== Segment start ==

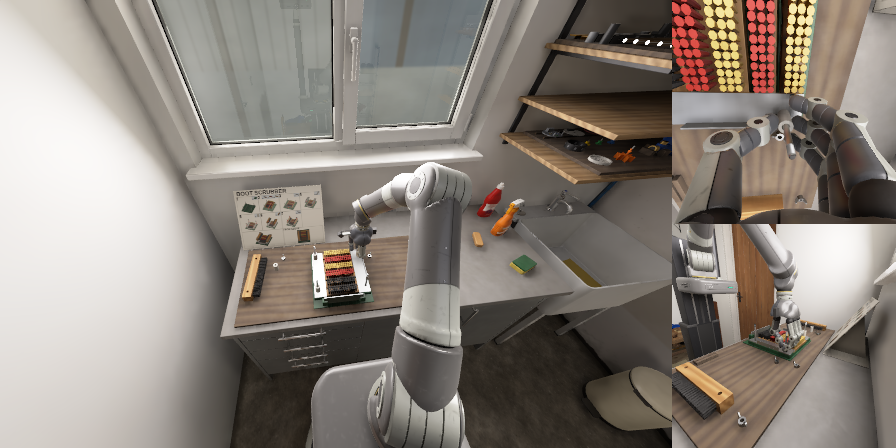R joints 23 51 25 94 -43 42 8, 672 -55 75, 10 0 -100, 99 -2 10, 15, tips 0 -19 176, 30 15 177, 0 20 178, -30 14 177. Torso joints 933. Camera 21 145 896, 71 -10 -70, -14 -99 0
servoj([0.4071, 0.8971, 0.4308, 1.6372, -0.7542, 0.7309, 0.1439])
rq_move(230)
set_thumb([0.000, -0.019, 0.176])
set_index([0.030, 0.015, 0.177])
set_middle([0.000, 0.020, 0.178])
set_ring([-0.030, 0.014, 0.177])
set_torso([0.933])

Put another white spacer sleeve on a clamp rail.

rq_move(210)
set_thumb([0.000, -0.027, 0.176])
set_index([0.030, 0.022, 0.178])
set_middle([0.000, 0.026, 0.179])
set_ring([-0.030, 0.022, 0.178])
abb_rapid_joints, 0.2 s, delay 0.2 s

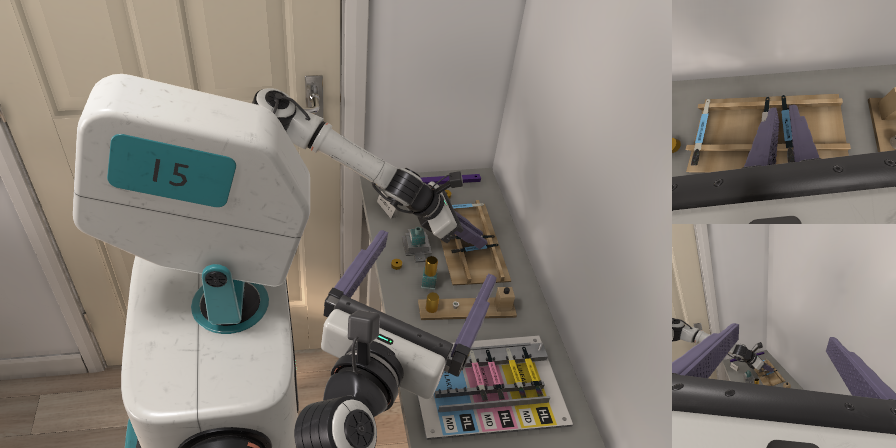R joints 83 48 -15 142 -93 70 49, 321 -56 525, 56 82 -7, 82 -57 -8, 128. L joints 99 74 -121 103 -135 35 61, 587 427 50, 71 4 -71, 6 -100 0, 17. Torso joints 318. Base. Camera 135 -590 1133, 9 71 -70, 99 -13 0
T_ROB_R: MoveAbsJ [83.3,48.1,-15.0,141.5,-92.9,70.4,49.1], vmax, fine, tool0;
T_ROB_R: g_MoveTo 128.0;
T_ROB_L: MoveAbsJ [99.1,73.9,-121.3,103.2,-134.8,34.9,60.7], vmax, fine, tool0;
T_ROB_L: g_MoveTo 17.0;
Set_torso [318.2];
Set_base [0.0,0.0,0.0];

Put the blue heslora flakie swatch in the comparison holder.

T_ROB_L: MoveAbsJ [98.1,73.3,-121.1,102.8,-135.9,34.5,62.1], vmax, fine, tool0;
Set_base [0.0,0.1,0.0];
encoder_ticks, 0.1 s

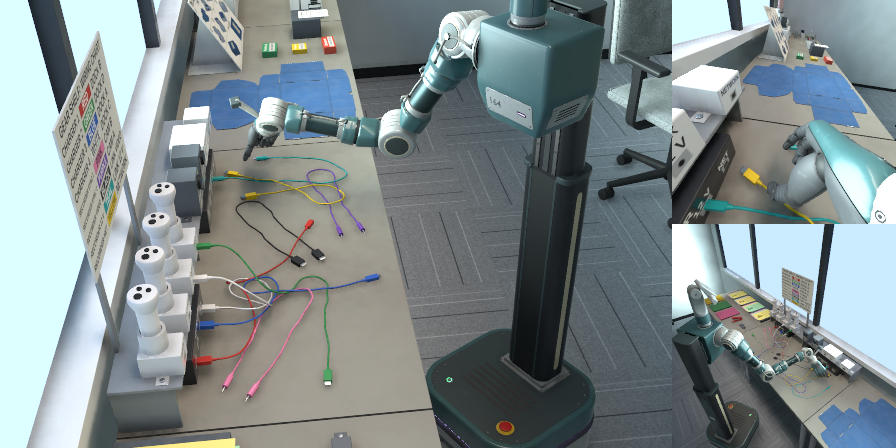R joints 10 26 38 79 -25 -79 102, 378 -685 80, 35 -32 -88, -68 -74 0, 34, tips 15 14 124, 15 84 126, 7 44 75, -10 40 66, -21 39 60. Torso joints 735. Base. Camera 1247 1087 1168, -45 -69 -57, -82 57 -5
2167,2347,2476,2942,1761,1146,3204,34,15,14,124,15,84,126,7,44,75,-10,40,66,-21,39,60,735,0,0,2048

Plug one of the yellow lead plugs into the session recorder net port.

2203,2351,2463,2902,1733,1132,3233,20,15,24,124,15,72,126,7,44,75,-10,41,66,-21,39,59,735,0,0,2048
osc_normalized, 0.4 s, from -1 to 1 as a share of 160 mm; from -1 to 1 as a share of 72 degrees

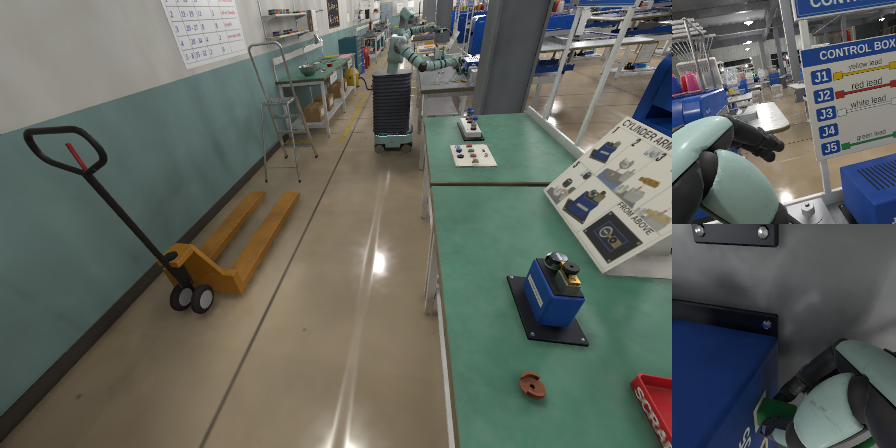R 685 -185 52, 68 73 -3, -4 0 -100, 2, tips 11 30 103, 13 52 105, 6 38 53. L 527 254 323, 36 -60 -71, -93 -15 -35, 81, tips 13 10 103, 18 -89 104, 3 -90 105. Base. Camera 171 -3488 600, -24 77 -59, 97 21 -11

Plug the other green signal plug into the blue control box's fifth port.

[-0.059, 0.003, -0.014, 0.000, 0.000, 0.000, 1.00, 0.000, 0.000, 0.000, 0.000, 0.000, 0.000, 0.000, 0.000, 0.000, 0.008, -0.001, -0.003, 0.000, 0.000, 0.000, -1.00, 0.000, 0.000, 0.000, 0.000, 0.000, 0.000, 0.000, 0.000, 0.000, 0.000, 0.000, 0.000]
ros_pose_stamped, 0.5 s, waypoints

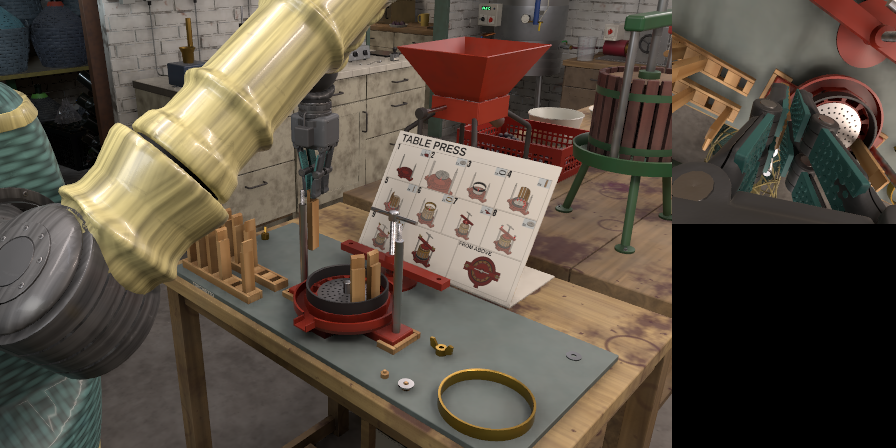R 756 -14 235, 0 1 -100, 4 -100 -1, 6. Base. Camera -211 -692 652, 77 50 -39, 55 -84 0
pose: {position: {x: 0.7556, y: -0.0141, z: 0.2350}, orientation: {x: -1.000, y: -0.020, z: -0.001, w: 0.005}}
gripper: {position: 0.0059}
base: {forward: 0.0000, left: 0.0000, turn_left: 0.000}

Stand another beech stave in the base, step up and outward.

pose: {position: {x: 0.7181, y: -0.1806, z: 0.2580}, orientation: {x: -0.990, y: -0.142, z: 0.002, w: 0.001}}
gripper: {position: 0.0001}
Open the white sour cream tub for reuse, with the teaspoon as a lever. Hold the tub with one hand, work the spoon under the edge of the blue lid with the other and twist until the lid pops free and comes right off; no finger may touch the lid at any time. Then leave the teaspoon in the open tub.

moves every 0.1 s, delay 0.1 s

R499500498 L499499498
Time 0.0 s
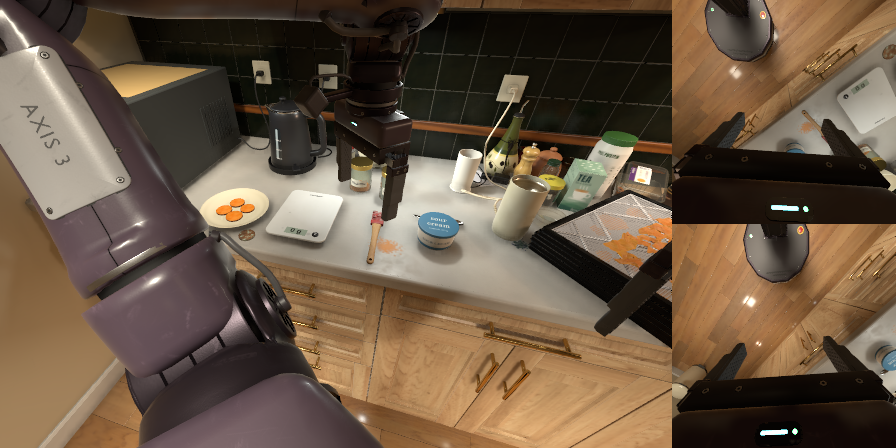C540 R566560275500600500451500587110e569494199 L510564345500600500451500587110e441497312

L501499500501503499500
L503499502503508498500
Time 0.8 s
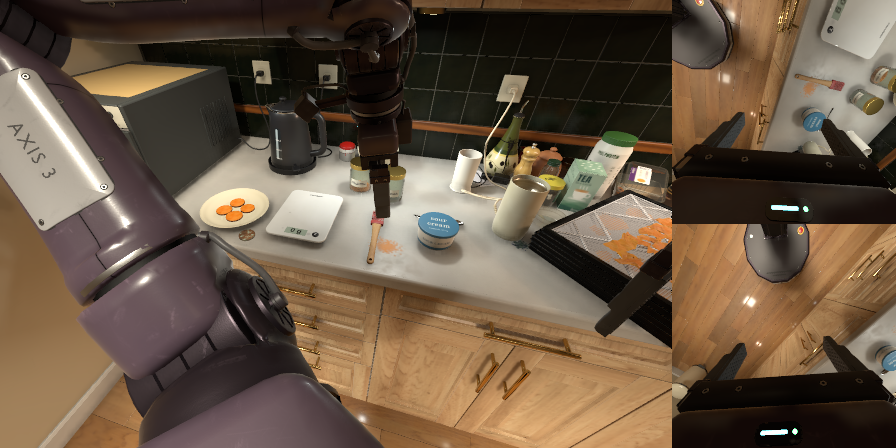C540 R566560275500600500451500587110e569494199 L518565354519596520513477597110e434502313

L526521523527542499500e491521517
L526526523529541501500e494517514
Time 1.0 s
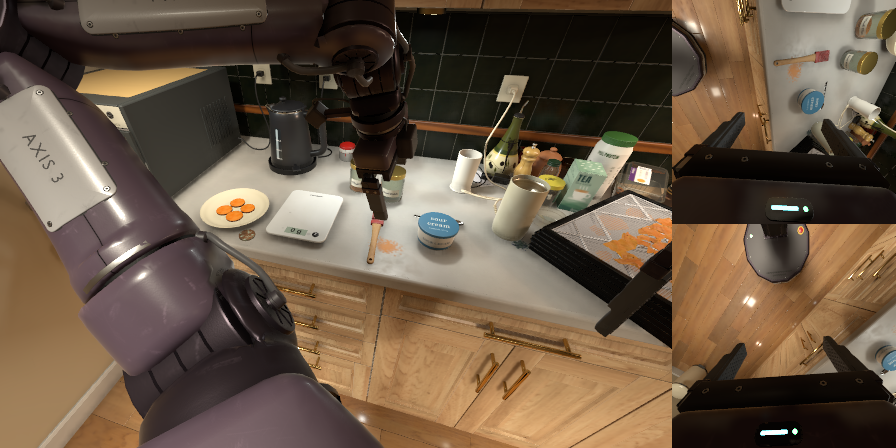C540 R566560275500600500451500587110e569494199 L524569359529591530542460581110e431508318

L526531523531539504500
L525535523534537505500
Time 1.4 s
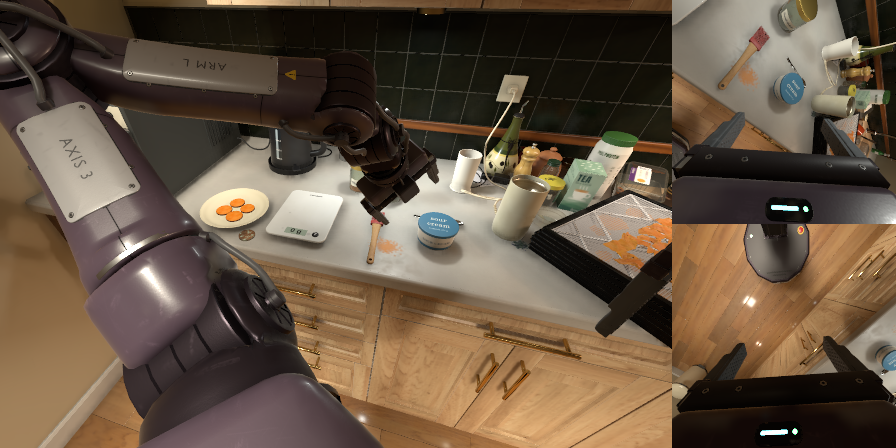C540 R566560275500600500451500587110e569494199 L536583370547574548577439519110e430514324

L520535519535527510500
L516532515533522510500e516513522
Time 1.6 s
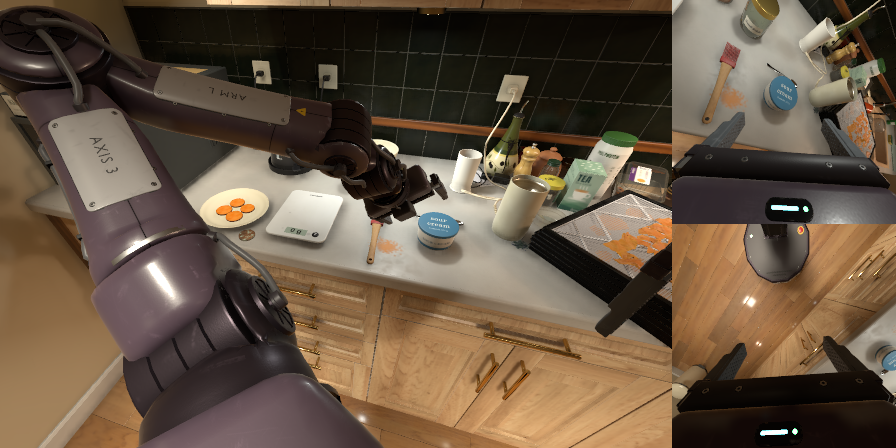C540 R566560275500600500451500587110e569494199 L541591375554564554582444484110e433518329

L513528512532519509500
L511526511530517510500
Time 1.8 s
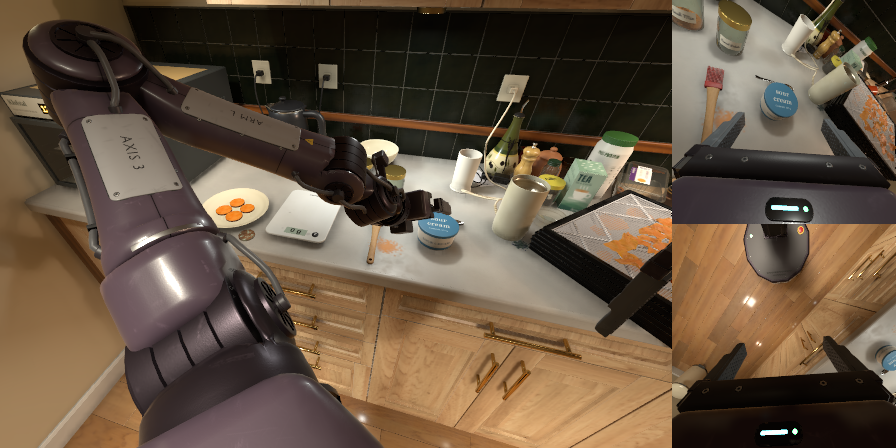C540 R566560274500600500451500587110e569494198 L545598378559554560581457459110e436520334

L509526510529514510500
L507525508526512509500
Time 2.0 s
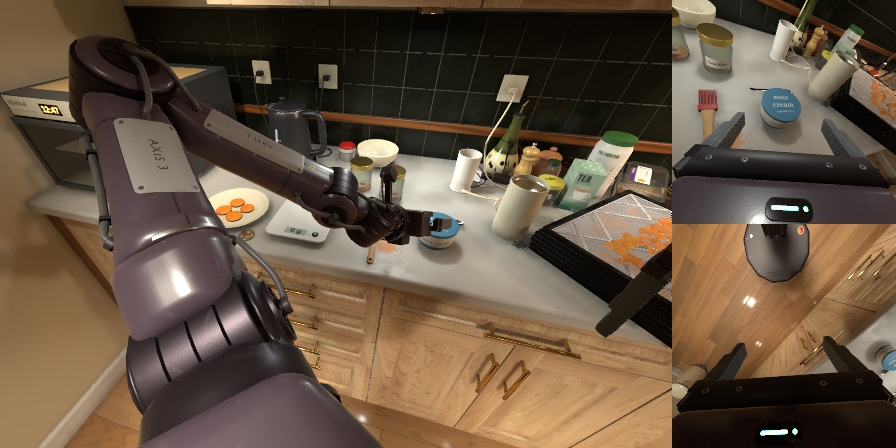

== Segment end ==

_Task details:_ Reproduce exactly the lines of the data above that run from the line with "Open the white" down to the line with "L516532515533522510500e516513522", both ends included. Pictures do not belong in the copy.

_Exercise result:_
Open the white sour cream tub for reuse, with the teaspoon as a lever. Hold the tub with one hand, work the spoon under the edge of the blue lid with the other and twist until the lid pops free and comes right off; no finger may touch the lid at any time. Then leave the teaspoon in the open tub.

moves every 0.1 s, delay 0.1 s

R499500498 L499499498
Time 0.0 s
C540 R566560275500600500451500587110e569494199 L510564345500600500451500587110e441497312

L501499500501503499500
L503499502503508498500
Time 0.8 s
C540 R566560275500600500451500587110e569494199 L518565354519596520513477597110e434502313

L526521523527542499500e491521517
L526526523529541501500e494517514
Time 1.0 s
C540 R566560275500600500451500587110e569494199 L524569359529591530542460581110e431508318

L526531523531539504500
L525535523534537505500
Time 1.4 s
C540 R566560275500600500451500587110e569494199 L536583370547574548577439519110e430514324

L520535519535527510500
L516532515533522510500e516513522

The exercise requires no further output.